Here is my script (PHP 8.2 and mariaDB 10.5.18) :

$db = new PDO("mysql:host=$dbhost;dbname=$dbname;", $dbuser, $dbpass); 
  
$req = $db->prepare('SELECT * FROM '.$f_dataset);
$req->execute();
$fetch = $req->fetchAll(PDO::FETCH_ASSOC);
$req->closeCursor();

My problem is that each execution of this script seems to consume about 500MB of RAM on my server, and this memory is not released at the end of the execution, so having only 2GB of RAM, after 3 executions, the server kills the Apache2 task, which forces me to restart the Apache server each time.

Is there a solution to this? A piece of code that allows to free the used memory?

I tried to use unset($fetch) and gc_collect_cycles() but nothing works and I haven't found anyone who had the same problem as me.


EDIT

After the more skeptical among you about my problem posted several responses asking for evidence as well as additional information, here is what else I can tell you:

I am currently developing a trading strategy testing tool where I set the parameters manually via an HTML form. This one is then processed by a PHP script that will first perform calculations in order to reproduce technical indicators (using the Trader library for some of them, and reprogrammed for others) from the parameters returned by the form.

In a second step, after having reproduced the technical indicators and having stored their values in my database, the PHP script will simulate a buy or sell order according to the values of the stock market price I am interested in, and according to the values of the technical indicators calculated just before.
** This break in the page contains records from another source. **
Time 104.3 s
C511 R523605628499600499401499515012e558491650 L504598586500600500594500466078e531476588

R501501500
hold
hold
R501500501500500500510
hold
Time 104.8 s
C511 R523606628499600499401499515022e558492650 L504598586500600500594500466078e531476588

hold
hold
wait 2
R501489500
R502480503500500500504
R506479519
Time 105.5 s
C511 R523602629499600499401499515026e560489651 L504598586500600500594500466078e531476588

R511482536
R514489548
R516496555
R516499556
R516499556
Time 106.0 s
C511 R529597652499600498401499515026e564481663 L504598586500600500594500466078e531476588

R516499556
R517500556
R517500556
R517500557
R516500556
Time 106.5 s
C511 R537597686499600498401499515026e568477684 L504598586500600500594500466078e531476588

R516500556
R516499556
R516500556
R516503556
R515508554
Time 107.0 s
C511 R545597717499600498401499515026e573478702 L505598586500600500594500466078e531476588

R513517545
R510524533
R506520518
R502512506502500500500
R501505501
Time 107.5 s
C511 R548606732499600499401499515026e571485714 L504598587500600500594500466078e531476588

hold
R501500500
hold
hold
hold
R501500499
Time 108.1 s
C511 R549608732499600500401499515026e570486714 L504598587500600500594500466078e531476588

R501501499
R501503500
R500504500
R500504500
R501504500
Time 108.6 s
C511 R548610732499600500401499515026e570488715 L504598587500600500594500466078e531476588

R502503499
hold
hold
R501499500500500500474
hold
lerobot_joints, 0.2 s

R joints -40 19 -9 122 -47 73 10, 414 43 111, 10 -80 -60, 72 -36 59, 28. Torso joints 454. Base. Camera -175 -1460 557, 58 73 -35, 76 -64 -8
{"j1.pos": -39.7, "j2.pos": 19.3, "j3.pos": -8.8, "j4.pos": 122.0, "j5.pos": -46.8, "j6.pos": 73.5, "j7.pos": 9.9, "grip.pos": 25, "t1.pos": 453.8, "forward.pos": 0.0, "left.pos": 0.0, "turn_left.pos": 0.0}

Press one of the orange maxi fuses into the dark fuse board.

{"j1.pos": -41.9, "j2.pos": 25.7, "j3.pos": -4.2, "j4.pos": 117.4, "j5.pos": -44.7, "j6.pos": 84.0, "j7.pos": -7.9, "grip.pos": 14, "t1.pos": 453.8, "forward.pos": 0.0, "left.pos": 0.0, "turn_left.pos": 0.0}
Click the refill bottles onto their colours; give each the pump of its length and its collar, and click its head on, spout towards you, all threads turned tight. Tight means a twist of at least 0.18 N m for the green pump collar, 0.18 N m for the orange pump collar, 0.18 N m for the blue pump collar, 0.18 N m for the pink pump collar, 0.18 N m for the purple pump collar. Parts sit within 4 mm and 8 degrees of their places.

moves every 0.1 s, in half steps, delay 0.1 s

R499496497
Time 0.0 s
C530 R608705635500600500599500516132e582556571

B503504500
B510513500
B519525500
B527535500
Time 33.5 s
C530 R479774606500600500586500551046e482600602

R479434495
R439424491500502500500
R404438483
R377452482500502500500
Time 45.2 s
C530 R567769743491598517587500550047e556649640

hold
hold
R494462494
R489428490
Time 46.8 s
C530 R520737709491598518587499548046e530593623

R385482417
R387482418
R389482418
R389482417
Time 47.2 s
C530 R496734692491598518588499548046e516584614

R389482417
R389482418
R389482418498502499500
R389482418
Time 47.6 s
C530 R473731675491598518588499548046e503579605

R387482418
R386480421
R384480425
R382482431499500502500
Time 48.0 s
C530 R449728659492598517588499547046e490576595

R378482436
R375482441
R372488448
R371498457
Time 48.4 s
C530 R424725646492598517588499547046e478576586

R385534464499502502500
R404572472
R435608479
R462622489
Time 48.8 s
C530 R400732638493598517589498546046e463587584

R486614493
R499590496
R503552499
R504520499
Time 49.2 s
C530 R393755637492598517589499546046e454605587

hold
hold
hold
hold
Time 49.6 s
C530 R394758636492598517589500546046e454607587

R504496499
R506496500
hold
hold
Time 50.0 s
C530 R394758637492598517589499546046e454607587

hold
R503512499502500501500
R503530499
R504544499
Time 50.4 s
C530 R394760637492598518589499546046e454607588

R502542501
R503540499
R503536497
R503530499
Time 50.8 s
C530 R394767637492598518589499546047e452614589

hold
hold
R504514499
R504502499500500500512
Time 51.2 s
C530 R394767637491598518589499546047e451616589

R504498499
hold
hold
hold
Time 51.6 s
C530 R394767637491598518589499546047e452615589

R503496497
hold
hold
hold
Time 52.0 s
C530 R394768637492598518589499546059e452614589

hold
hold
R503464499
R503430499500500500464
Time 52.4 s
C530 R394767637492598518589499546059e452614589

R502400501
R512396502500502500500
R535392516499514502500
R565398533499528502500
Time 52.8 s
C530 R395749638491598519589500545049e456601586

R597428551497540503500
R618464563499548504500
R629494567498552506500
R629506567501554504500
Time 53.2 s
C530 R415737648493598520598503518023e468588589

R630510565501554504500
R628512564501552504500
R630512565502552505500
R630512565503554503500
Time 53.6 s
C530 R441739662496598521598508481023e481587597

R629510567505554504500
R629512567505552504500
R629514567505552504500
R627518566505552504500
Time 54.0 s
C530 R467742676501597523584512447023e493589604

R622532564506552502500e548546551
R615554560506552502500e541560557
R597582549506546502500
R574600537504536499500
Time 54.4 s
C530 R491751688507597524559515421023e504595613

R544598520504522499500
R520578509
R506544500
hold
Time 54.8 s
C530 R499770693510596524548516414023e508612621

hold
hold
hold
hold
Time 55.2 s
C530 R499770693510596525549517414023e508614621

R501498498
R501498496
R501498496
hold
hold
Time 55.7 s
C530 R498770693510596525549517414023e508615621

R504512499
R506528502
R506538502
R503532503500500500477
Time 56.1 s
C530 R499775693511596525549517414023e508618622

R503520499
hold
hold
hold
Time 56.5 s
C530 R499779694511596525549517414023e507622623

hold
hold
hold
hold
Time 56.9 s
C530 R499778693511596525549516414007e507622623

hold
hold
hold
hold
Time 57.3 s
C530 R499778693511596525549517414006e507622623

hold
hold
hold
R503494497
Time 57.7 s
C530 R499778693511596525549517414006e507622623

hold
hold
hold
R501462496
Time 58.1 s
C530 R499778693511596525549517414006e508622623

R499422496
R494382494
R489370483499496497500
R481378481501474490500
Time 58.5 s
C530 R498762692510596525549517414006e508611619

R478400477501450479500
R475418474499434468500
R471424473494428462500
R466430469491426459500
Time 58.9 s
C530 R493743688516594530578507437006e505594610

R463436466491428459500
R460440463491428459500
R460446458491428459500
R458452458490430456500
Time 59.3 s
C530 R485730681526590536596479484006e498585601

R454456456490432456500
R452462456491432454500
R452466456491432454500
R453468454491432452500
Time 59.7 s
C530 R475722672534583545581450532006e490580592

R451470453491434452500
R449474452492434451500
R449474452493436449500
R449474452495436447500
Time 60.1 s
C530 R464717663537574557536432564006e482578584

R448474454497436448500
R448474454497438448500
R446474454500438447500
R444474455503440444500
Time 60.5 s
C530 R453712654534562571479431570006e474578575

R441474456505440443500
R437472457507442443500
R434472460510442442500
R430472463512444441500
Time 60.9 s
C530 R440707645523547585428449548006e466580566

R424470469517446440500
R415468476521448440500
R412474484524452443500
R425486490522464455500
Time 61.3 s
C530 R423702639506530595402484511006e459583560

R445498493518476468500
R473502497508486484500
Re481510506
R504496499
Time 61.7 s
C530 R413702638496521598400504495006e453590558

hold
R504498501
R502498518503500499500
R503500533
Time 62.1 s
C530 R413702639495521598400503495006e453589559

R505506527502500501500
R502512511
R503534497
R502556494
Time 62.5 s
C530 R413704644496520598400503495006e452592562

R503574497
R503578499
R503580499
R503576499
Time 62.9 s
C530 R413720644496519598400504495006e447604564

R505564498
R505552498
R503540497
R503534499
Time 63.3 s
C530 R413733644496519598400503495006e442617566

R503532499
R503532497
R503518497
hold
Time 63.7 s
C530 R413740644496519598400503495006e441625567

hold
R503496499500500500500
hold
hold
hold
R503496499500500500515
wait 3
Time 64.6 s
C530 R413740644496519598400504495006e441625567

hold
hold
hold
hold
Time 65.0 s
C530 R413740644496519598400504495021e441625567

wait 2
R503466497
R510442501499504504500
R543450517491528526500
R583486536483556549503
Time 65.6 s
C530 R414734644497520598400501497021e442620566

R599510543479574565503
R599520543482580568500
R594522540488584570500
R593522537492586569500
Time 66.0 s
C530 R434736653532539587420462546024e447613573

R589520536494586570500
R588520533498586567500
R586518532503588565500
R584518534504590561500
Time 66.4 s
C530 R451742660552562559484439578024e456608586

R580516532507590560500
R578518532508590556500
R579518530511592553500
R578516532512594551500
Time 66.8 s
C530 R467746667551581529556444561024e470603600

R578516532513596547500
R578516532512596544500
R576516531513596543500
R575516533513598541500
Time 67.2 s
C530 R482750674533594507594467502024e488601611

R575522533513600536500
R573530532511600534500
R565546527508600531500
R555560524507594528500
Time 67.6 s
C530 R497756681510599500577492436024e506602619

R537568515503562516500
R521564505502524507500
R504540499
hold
To do this, I have in my database for example 2 tables, the first one stores the information of the candles of size 1 minute (opening price, closing price, max price, min price, volume ...), that is to say 1 candle per line, the second table stores the value of a technical indicator, corresponding to a candle, thus to a line of my 1st table. The reason why I need to make calculations, and therefore to get my 1 million candles, is that my table contains 1 million candles of 1 minute on which I want to test my strategy. I could do this with 500 candles as well as with 10 million candles.

My problem now, is only with the candle retrieval, there are not even any calculations yet. I shared my script above which is very short and there is absolutely nothing else in it except the definitions of my variables $dbname, $dbhost etc. So look no further, you have absolutely everything here.

When I run this script on my browser, and I look at my RAM load during execution, I see that an apache process consumes up to 697 MB of RAM. I'd like to say that so far, nothing abnormal, the table I'm retrieving candles from is a little over 100 MB. The real problem is that once the script is executed, the RAM load remains the same. If I run my script a second time, the RAM load is 1400 MB. And this continues until I have used up all the RAM, and my Apache server crashes.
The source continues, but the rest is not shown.